If you have cloned it already, additionally run git lfs pull
(from within the repository).
Additional build-time dependencies are automatically downloaded as
part of the build process. To build and install into your local Maven
cache, issue the command sbt clean test publishM2
.
This repo cross-compiles to Scala 2.13.x and 3.x. The default version is
Scala 3.x which means all sbt commands will compile using Scala 3.x.
If you want to run an sbt command for both versions you need to prefix
it with a "+" like sbt +test
. If you use an open sbt shell you can
switch the default compiler version for the duration of the shell session with ++
e.g.,
++2.13.7
and ++3.1.0
.
Code style
Code style is automatically verified by scalafmt
If your PR build fails code formatting check, simply run sbt scalafmt
and submit the change along with the rest of the code. The commands runs necessary formatting in the right order.
Creating Protocol Buffer bindings for different languages
The codepropertygraph-VERSION.jar artifact contains a Protocol Buffer definition file cpg.proto that you can use to generate your own language-specific bindings. For instance, to create C++ and Python bindings, issue the following series of commands:
sbt package
cd codepropertygraph/target
mkdir cpp python
protoc --cpp_out=cpp --python_out=python cpg.proto
Loading a codepropertygraph
Here's how you can load a cpg into ShiftLeft Tinkergraph [3] in the sbt console - the next section will list some queries you can interactively run from there.

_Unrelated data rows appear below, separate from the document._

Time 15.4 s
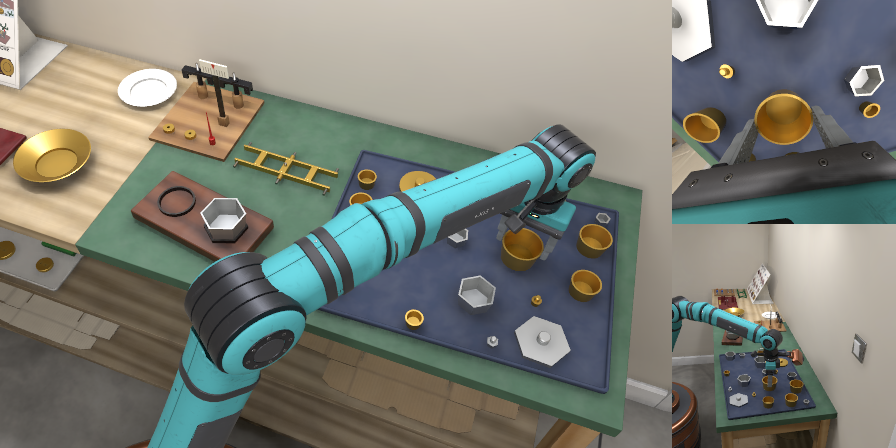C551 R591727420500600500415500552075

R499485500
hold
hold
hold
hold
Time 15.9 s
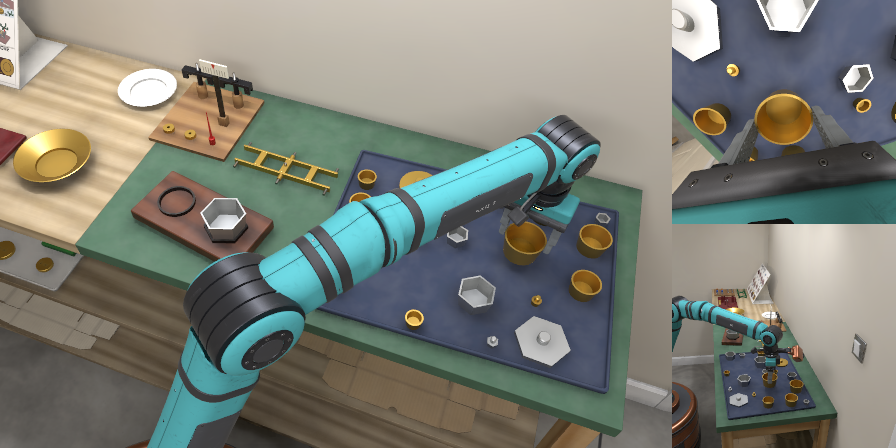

There are some sample cpgs in this repository in the resources/testcode/cpgs
directory.
You can run ./regenerate-test-cpgs.sh
to update them, but this requires the proprietary java2cpg installed locally.
Tinkergraph (in memory reference db)
sbt semanticcpg/console
import io.shiftleft.codepropertygraph.Cpg
import io.shiftleft.semanticcpg.language._
val cpg = io.shiftleft.codepropertygraph.cpgloading.CpgLoader.load("./resources/testcode/cpgs/hello-shiftleft-0.0.5/cpg.bin.zip")
Querying the cpg
Once you've loaded a cpg you can run queries, which are provided by the query-primitives
subproject. Note that if you're in the sbt shell you can play with it interactively: TAB
completion is your friend. Otherwise your IDE will assist.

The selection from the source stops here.